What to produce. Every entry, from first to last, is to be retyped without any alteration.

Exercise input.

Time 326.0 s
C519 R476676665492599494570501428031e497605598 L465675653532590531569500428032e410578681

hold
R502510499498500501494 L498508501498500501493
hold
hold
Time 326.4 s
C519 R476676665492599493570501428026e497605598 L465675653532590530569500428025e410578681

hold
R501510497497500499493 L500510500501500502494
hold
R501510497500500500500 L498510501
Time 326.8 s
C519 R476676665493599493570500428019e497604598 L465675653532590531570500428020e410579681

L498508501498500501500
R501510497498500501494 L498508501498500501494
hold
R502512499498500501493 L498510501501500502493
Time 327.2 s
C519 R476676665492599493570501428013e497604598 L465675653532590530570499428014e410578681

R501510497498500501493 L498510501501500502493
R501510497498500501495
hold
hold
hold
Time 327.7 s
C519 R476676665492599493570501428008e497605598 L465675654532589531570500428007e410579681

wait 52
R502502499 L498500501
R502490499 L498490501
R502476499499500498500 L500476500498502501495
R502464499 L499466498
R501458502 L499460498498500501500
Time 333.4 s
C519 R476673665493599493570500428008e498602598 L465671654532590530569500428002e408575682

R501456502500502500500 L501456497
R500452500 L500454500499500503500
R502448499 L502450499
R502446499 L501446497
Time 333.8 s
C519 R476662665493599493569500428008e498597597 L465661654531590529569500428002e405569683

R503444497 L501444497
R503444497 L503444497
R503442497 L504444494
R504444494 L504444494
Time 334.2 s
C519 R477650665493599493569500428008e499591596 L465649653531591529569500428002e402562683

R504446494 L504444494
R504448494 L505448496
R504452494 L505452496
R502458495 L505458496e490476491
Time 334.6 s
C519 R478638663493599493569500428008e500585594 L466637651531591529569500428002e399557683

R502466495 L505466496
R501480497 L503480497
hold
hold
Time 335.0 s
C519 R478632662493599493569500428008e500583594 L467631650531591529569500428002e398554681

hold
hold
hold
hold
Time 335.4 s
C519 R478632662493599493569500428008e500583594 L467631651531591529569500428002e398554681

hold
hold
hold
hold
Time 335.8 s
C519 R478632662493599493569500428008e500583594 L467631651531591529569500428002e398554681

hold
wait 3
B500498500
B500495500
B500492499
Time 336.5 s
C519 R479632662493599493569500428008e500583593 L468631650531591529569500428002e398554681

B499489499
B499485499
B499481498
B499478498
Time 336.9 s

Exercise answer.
Time 326.0 s
C519 R476676665492599494570501428031e497605598 L465675653532590531569500428032e410578681

hold
R502510499498500501494 L498508501498500501493
hold
hold
Time 326.4 s
C519 R476676665492599493570501428026e497605598 L465675653532590530569500428025e410578681

hold
R501510497497500499493 L500510500501500502494
hold
R501510497500500500500 L498510501
Time 326.8 s
C519 R476676665493599493570500428019e497604598 L465675653532590531570500428020e410579681

L498508501498500501500
R501510497498500501494 L498508501498500501494
hold
R502512499498500501493 L498510501501500502493
Time 327.2 s
C519 R476676665492599493570501428013e497604598 L465675653532590530570499428014e410578681

R501510497498500501493 L498510501501500502493
R501510497498500501495
hold
hold
hold
Time 327.7 s
C519 R476676665492599493570501428008e497605598 L465675654532589531570500428007e410579681

wait 52
R502502499 L498500501
R502490499 L498490501
R502476499499500498500 L500476500498502501495
R502464499 L499466498
R501458502 L499460498498500501500
Time 333.4 s
C519 R476673665493599493570500428008e498602598 L465671654532590530569500428002e408575682

R501456502500502500500 L501456497
R500452500 L500454500499500503500
R502448499 L502450499
R502446499 L501446497
Time 333.8 s
C519 R476662665493599493569500428008e498597597 L465661654531590529569500428002e405569683

R503444497 L501444497
R503444497 L503444497
R503442497 L504444494
R504444494 L504444494
Time 334.2 s
C519 R477650665493599493569500428008e499591596 L465649653531591529569500428002e402562683

R504446494 L504444494
R504448494 L505448496
R504452494 L505452496
R502458495 L505458496e490476491
Time 334.6 s
C519 R478638663493599493569500428008e500585594 L466637651531591529569500428002e399557683

R502466495 L505466496
R501480497 L503480497
hold
hold
Time 335.0 s
C519 R478632662493599493569500428008e500583594 L467631650531591529569500428002e398554681

hold
hold
hold
hold
Time 335.4 s
C519 R478632662493599493569500428008e500583594 L467631651531591529569500428002e398554681

hold
hold
hold
hold
Time 335.8 s
C519 R478632662493599493569500428008e500583594 L467631651531591529569500428002e398554681

hold
wait 3
B500498500
B500495500
B500492499
Time 336.5 s
C519 R479632662493599493569500428008e500583593 L468631650531591529569500428002e398554681

B499489499
B499485499
B499481498
B499478498
Time 336.9 s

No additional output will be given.